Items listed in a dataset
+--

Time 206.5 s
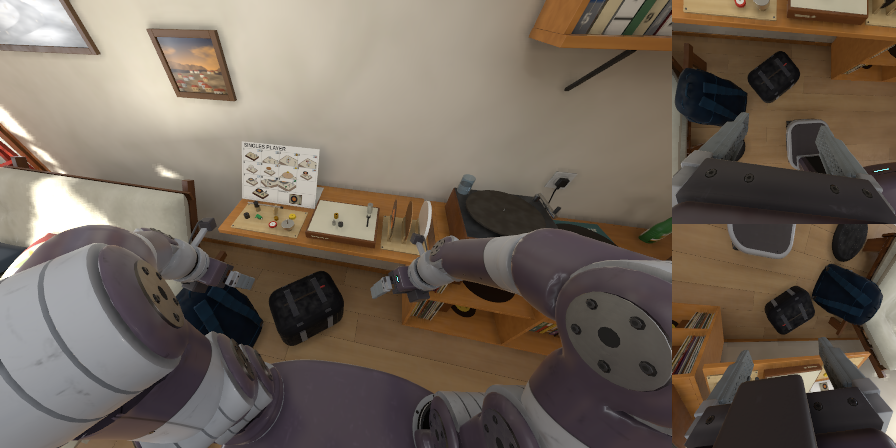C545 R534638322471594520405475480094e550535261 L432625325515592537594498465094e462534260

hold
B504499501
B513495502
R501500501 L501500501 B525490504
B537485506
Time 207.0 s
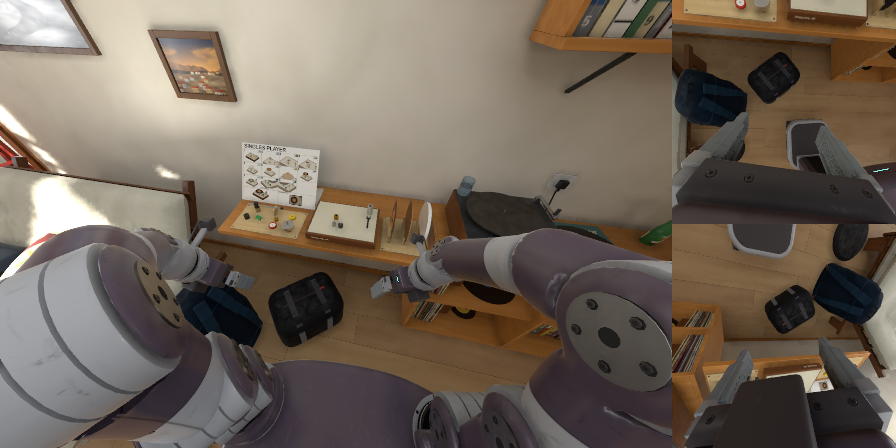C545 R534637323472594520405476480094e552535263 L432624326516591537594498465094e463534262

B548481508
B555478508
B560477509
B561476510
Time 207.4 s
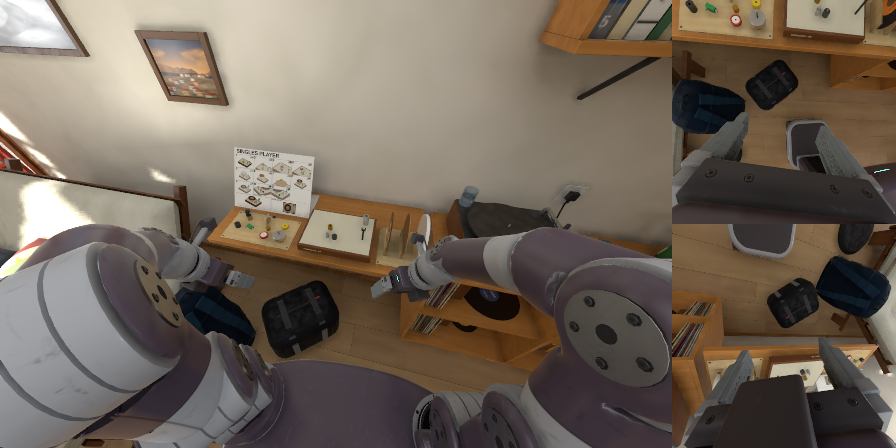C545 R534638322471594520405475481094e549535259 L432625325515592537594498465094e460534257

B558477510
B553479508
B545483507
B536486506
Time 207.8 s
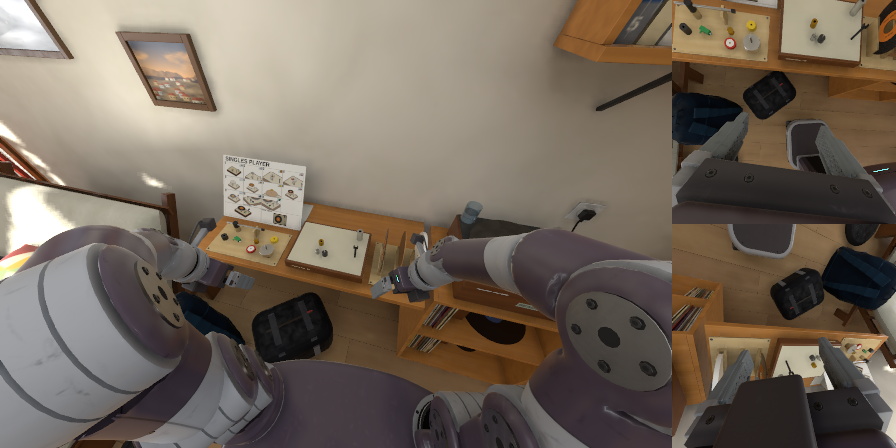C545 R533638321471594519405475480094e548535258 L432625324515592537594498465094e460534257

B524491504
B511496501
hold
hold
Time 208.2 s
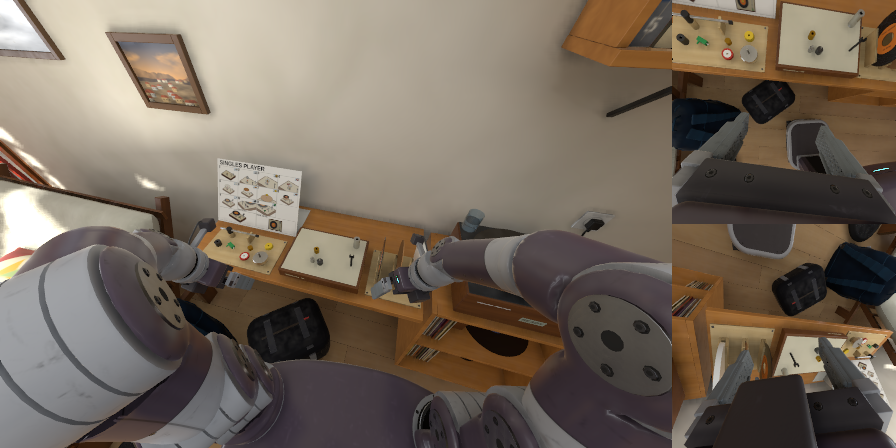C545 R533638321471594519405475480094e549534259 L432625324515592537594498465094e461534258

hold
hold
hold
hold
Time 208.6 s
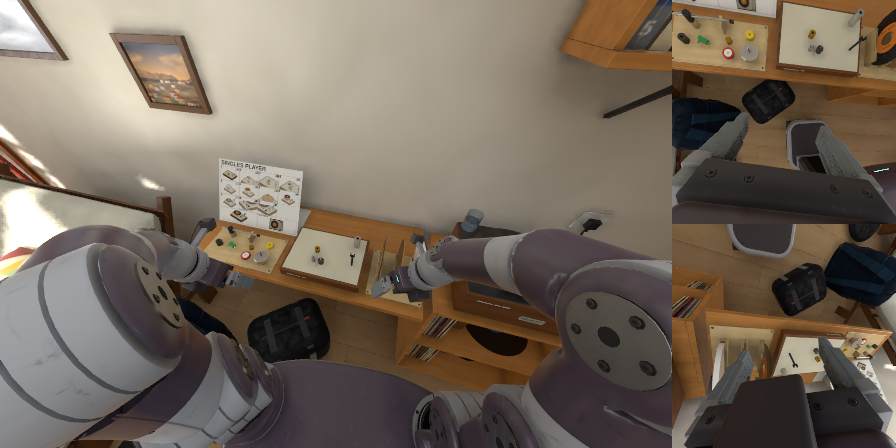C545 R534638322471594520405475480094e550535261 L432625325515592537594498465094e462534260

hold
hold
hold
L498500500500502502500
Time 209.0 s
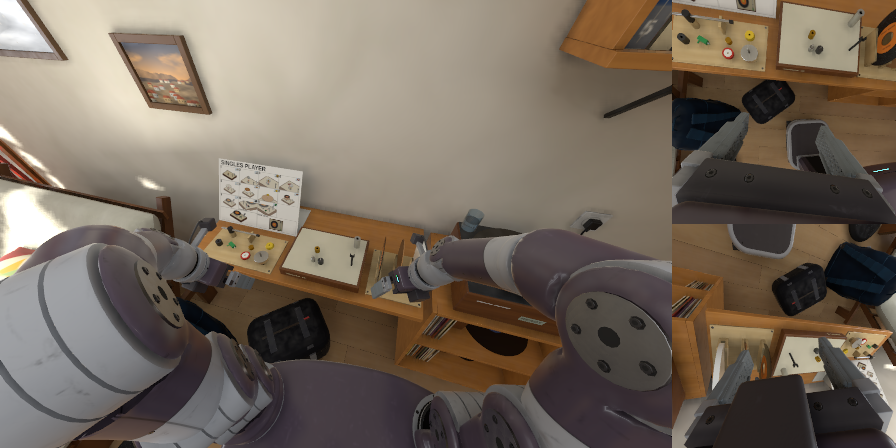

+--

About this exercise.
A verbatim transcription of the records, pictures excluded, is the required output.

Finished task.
Time 206.5 s
C545 R534638322471594520405475480094e550535261 L432625325515592537594498465094e462534260

hold
B504499501
B513495502
R501500501 L501500501 B525490504
B537485506
Time 207.0 s
C545 R534637323472594520405476480094e552535263 L432624326516591537594498465094e463534262

B548481508
B555478508
B560477509
B561476510
Time 207.4 s
C545 R534638322471594520405475481094e549535259 L432625325515592537594498465094e460534257

B558477510
B553479508
B545483507
B536486506
Time 207.8 s
C545 R533638321471594519405475480094e548535258 L432625324515592537594498465094e460534257

B524491504
B511496501
hold
hold
Time 208.2 s
C545 R533638321471594519405475480094e549534259 L432625324515592537594498465094e461534258

hold
hold
hold
hold
Time 208.6 s
C545 R534638322471594520405475480094e550535261 L432625325515592537594498465094e462534260

hold
hold
hold
L498500500500502502500
Time 209.0 s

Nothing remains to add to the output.